The LST attention computes:

\[ \text{Attention}(\mathbf{Q}, \mathbf{K}, \mathbf{V}) = T^{-1}(\mathbf{\Lambda} \odot (T(\mathbf{Q}) \odot T(\mathbf{K}) \odot T(\mathbf{V}))) \]

Where \(T\) is an orthogonal transform (DCT, DST, Hadamard), \(\mathbf{\Lambda}\) is a learnable diagonal scaling matrix, and \(\odot\) denotes element-wise multiplication.

Standard attention has \(O(n^2d)\) complexity while LST attention reduces this to \(O(nd \log n)\). The orthogonality of transforms preserves information while computing in the frequency domain.

References

James Lee-Thorp, Joshua Ainslie, Ilya Eckstein, and Santiago Ontanon. 2022. FNet: Mixing tokens with Fourier transforms. In Proceedings of the 2022 Conference of the North American Chapter of the Association for Computational Linguistics: Human Language Technologies (NAACL-HLT), pages 4296-4313, Seattle.

Yi Tay, Mostafa Dehghani, Samira Abnar, Yikang Shen, Dara Bahri, Philip Pham, Jinfeng Rao, Liu Yang, Sebastian Ruder, and Donald Metzler. 2021. Long range arena: A benchmark for efficient transformers.
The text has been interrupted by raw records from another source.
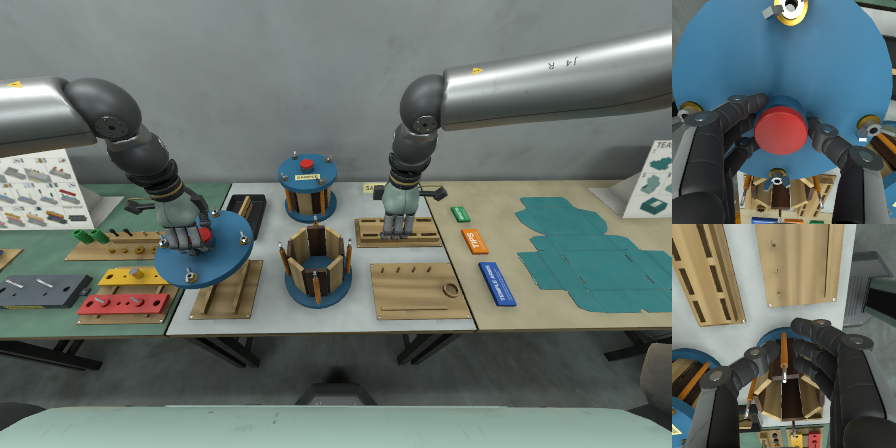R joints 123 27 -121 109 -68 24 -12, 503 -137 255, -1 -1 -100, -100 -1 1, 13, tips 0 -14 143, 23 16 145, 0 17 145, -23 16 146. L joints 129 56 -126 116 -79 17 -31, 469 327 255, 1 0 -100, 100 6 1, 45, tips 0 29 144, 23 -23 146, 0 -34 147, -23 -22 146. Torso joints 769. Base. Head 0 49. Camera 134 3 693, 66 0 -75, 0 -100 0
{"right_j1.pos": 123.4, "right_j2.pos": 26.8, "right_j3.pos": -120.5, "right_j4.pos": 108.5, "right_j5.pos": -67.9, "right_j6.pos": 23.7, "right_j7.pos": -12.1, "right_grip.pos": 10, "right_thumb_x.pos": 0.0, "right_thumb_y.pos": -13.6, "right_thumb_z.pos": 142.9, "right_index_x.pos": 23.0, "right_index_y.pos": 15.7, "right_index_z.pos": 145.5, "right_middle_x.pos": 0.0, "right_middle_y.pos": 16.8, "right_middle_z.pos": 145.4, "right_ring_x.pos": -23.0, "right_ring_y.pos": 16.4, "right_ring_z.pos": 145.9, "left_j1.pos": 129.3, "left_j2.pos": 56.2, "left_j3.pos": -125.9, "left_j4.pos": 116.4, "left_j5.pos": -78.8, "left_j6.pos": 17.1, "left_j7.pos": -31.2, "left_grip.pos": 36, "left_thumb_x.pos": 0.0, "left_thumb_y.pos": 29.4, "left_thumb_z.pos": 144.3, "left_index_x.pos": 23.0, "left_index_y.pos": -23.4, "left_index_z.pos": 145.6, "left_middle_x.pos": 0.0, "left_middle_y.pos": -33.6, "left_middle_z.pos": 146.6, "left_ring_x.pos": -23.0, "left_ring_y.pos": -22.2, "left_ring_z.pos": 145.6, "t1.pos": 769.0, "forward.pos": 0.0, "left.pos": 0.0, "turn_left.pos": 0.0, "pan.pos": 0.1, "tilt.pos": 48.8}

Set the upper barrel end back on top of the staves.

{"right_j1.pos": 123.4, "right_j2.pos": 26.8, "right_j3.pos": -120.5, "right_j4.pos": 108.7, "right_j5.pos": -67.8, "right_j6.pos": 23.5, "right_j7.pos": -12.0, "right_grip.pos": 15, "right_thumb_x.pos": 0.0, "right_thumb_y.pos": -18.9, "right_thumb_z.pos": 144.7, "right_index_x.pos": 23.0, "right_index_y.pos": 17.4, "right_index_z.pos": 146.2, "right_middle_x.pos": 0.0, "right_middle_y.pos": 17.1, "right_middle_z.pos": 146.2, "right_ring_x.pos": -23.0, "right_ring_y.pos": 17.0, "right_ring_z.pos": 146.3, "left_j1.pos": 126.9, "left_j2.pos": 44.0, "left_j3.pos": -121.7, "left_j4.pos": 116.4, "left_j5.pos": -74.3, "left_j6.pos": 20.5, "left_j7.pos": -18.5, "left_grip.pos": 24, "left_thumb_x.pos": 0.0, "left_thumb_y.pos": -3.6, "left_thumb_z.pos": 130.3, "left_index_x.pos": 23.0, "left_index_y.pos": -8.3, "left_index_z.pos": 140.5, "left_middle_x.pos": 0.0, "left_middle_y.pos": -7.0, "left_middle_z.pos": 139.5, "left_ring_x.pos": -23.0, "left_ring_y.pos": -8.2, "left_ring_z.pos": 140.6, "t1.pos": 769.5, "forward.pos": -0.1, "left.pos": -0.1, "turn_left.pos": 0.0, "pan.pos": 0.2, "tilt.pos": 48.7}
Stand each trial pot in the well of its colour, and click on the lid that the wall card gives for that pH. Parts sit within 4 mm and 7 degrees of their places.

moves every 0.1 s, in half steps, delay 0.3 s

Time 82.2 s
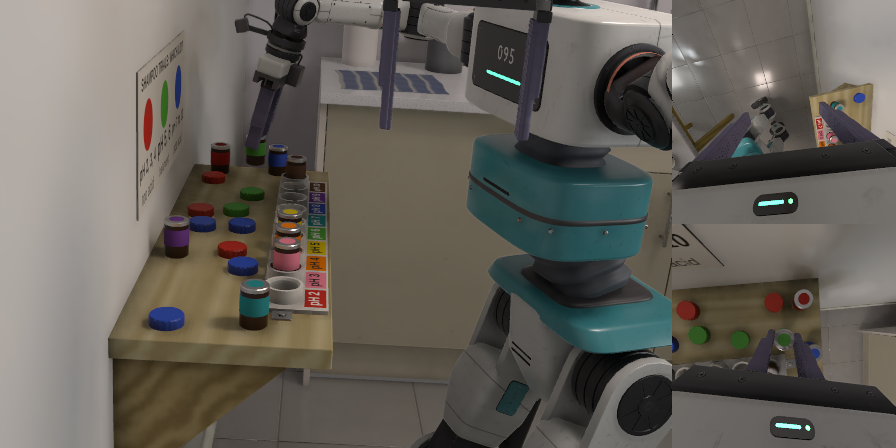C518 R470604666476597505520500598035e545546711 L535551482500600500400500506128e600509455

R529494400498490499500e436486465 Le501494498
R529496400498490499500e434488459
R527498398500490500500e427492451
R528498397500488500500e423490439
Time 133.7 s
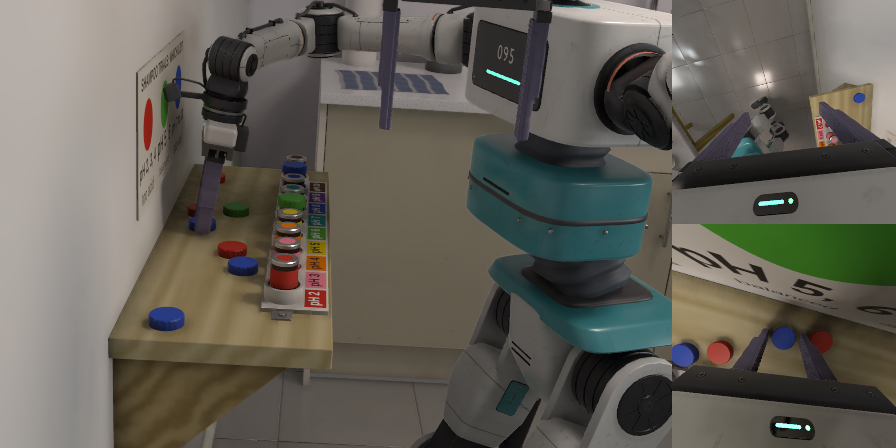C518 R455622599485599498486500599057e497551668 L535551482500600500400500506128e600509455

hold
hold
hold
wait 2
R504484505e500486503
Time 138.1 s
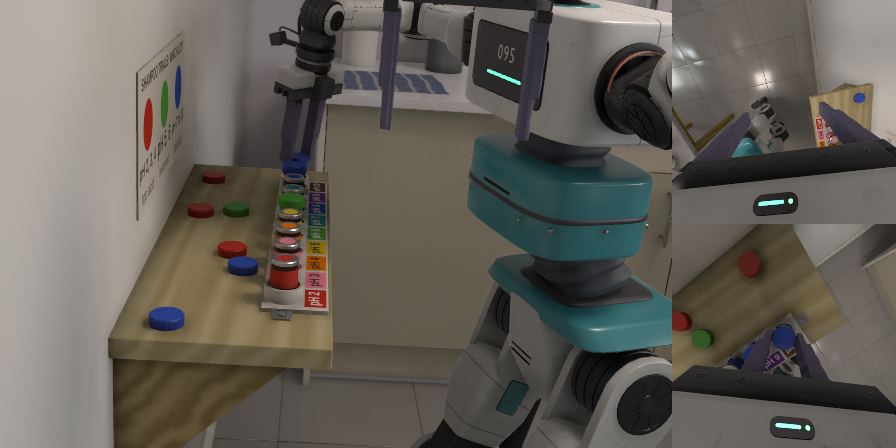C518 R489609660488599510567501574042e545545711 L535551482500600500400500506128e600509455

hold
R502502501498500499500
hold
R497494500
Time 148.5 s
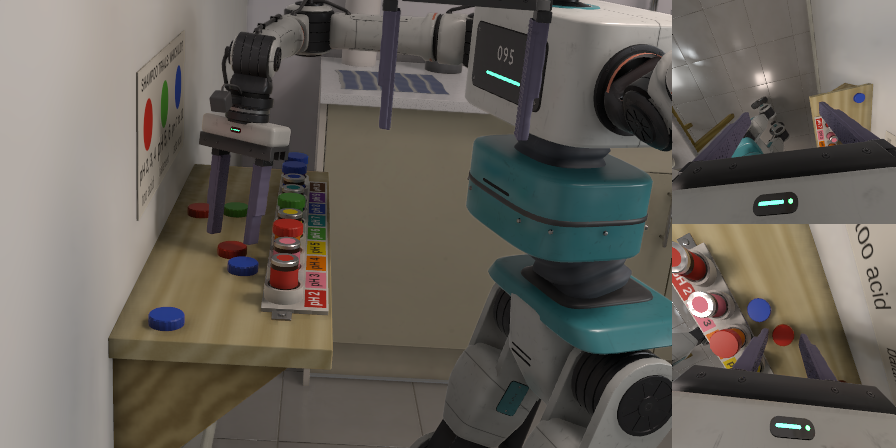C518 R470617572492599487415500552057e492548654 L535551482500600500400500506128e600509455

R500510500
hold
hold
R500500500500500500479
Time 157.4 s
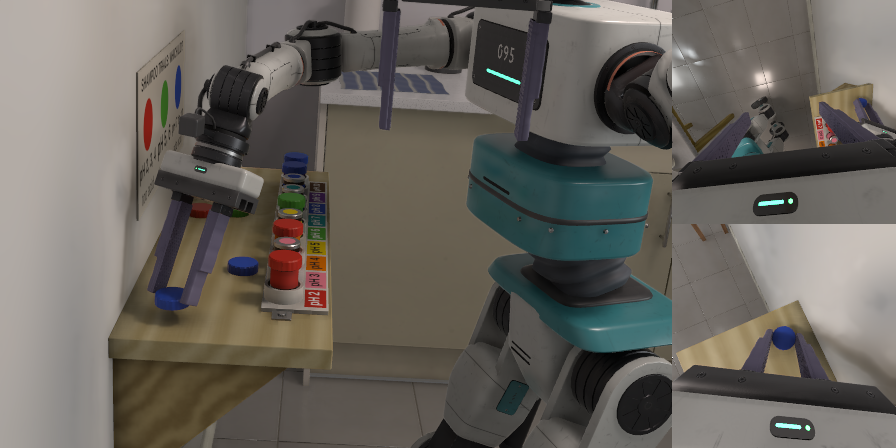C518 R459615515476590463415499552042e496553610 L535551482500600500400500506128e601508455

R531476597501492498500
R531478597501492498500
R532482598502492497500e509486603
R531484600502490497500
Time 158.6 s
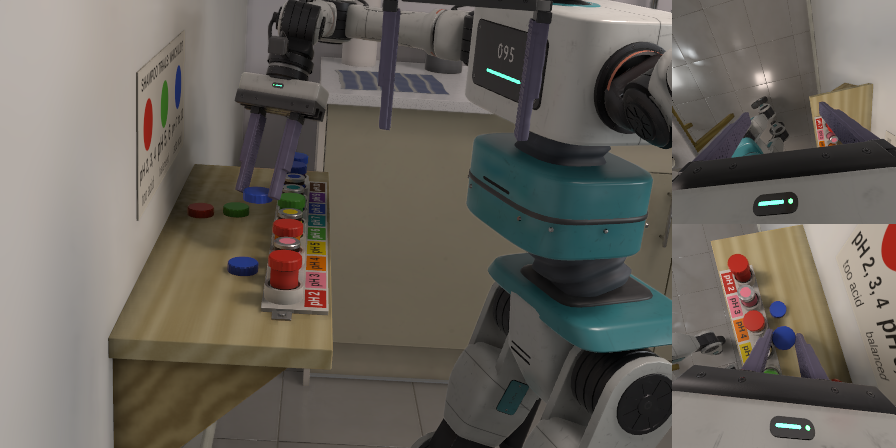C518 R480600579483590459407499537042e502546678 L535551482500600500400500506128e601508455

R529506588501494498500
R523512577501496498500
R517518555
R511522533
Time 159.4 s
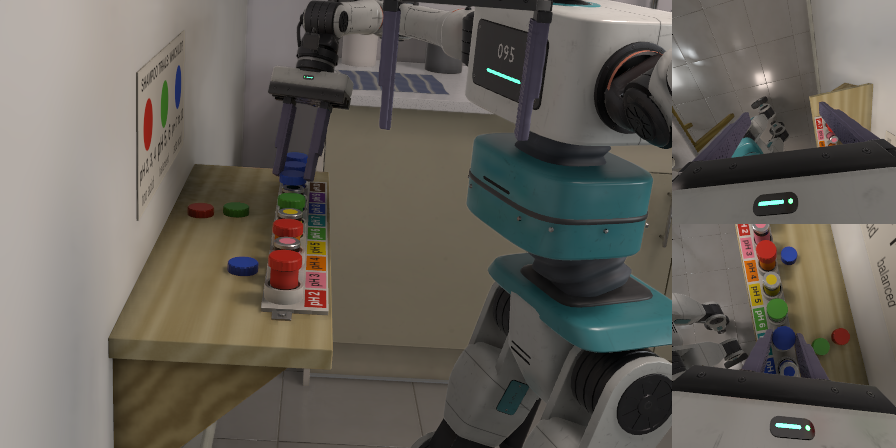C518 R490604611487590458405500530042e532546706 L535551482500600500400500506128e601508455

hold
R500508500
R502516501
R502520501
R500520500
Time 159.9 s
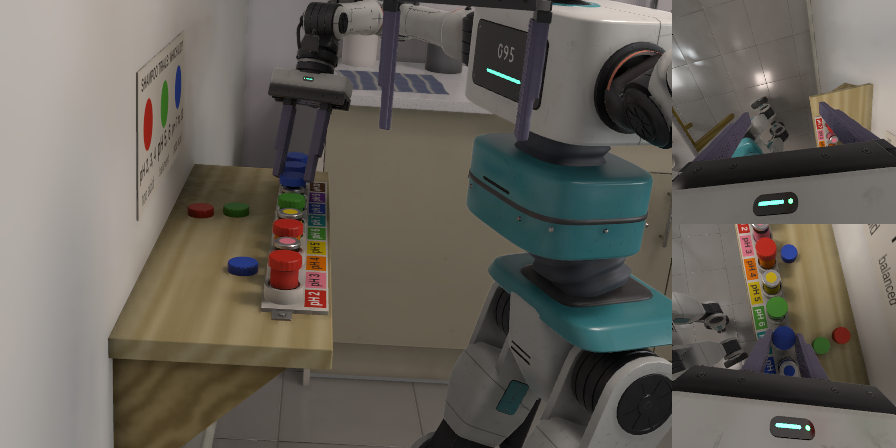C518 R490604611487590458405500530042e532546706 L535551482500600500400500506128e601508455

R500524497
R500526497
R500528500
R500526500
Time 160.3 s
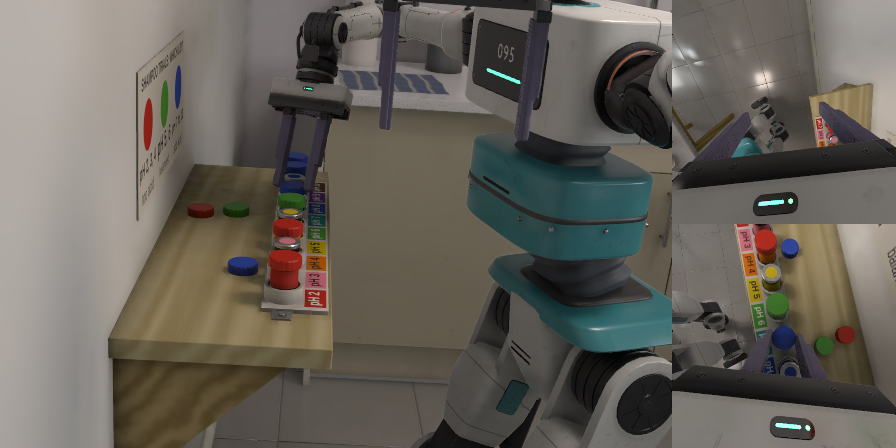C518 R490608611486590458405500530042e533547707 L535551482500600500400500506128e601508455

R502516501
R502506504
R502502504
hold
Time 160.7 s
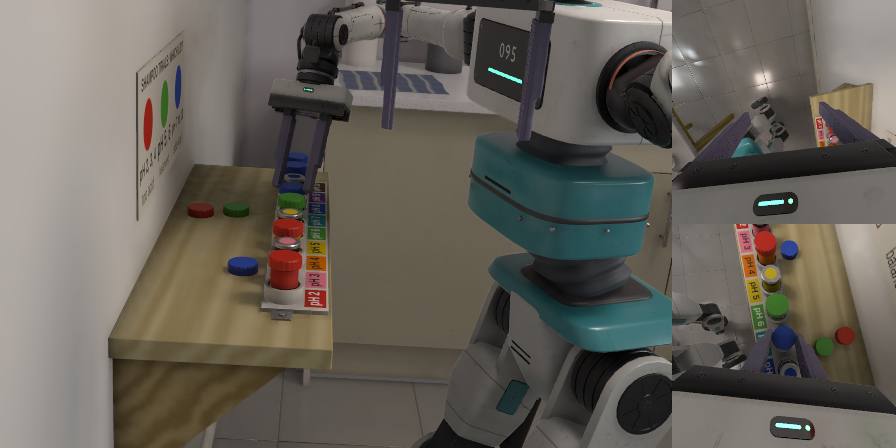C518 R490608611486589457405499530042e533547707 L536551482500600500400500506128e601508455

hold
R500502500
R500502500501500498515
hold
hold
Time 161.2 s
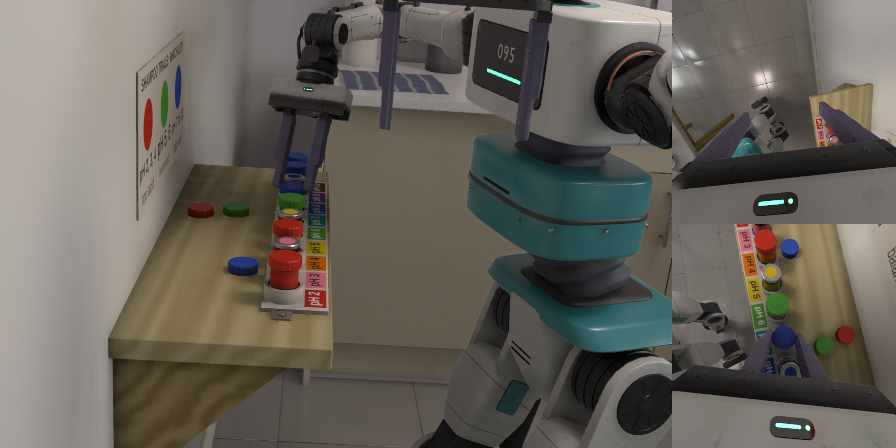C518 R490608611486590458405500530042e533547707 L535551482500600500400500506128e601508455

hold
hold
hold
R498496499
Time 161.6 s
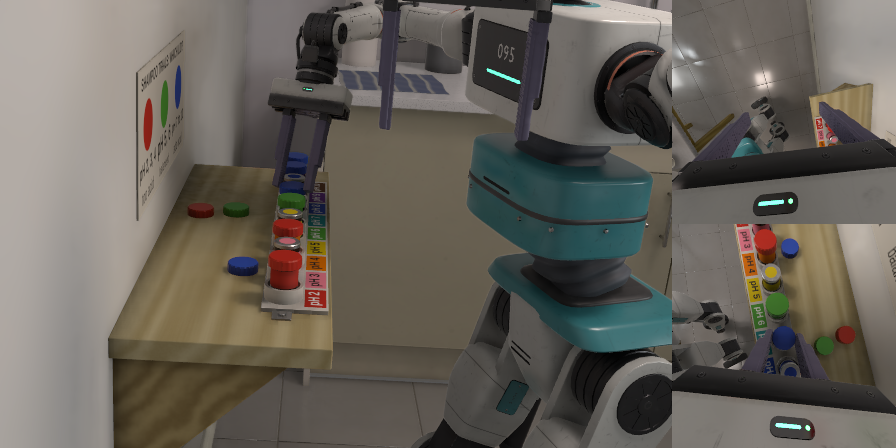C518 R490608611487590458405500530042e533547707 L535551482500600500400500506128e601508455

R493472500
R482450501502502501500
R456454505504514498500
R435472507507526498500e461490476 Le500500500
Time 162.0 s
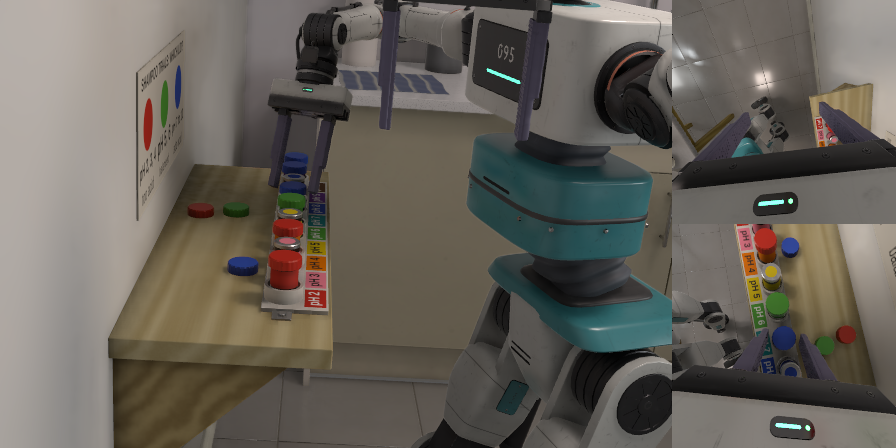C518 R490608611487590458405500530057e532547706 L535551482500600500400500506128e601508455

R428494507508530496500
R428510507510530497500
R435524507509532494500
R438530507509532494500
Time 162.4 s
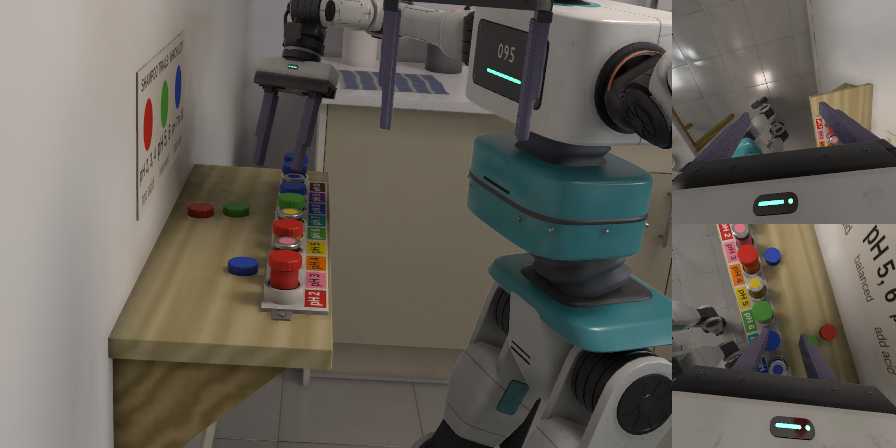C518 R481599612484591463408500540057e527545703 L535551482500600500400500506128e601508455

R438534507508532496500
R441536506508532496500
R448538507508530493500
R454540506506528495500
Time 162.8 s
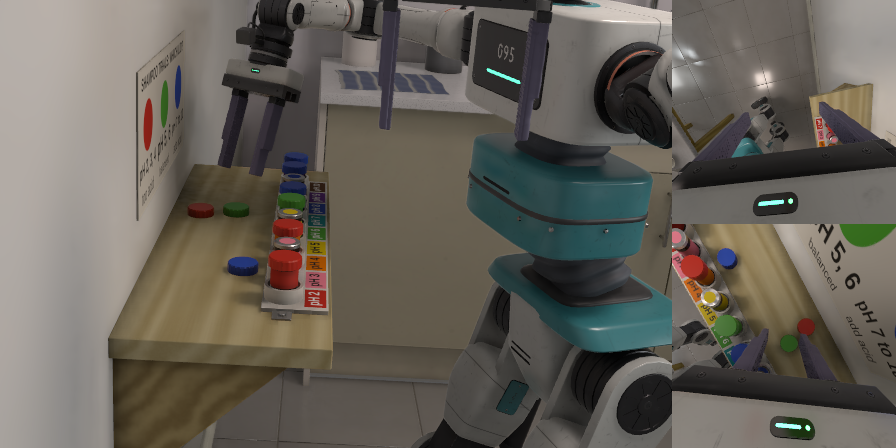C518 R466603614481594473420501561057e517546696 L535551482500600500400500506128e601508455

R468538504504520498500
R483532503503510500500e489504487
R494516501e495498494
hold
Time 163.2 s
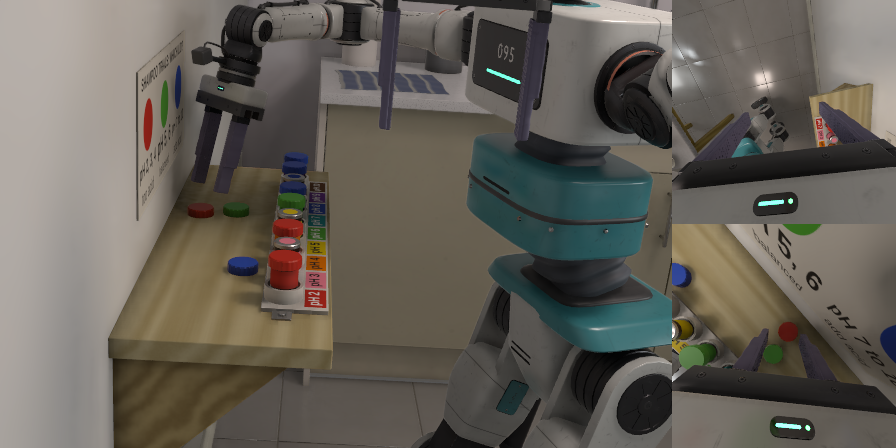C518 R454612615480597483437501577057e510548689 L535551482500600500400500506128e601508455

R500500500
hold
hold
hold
In Proceedings of the International Conference on Learning Representations (ICLR).

See Also

spectrans.transforms.cosine : DCT/DST implementations. spectrans.transforms.hadamard : Hadamard transform. spectrans.layers.attention.spectral : Spectral attention with RFF.

Classes

LSTAttention

LSTAttention(hidden_dim: int, num_heads: int = 8, transform_type: Literal['dct', 'dst', 'hadamard', 'mixed'] = 'dct', learnable_scale: bool = True, normalize: bool = True, dropout: float = 0.0, use_bias: bool = True)

Bases: AttentionLayer

Linear Spectral Transform attention mechanism.

Implements attention using orthogonal transforms (DCT, DST, Hadamard) with learnable diagonal scaling.

Parameters:

Name Type Description Default
hidden_dim int

Hidden dimension of the model.

required
num_heads int

Number of attention heads.

8
transform_type Literal['dct', 'dst', 'hadamard', 'mixed']

Type of transform to use. "mixed" uses different transforms per head.

"dct"
learnable_scale bool

Whether to use learnable diagonal scaling matrix.

True
normalize bool

Whether to normalize in transform domain.

True
dropout float

Dropout probability.

0.0
use_bias bool

Whether to use bias in projections.

True

Attributes:

Name Type Description
head_dim int

Dimension per attention head.

transform_type str

Type of transform being used.

transforms ModuleList

List of transforms (one per head if mixed).

scale Parameter | None

Learnable diagonal scaling if enabled.

Methods:

Name Description
forward

Forward pass of LST attention.

Source code in spectrans/layers/attention/lst.py
def __init__(
    self,
    hidden_dim: int,
    num_heads: int = 8,
    transform_type: Literal["dct", "dst", "hadamard", "mixed"] = "dct",
    learnable_scale: bool = True,
    normalize: bool = True,
    dropout: float = 0.0,
    use_bias: bool = True,
):
    super().__init__(hidden_dim, num_heads, dropout)

    self.head_dim = hidden_dim // num_heads
    assert self.head_dim * num_heads == hidden_dim, (
        f"hidden_dim {hidden_dim} must be divisible by num_heads {num_heads}"
    )

    self.transform_type = transform_type
    self.normalize = normalize

    # Projections
    self.q_proj = nn.Linear(hidden_dim, hidden_dim, bias=use_bias)
    self.k_proj = nn.Linear(hidden_dim, hidden_dim, bias=use_bias)
    self.v_proj = nn.Linear(hidden_dim, hidden_dim, bias=use_bias)
    self.out_proj = nn.Linear(hidden_dim, hidden_dim, bias=use_bias)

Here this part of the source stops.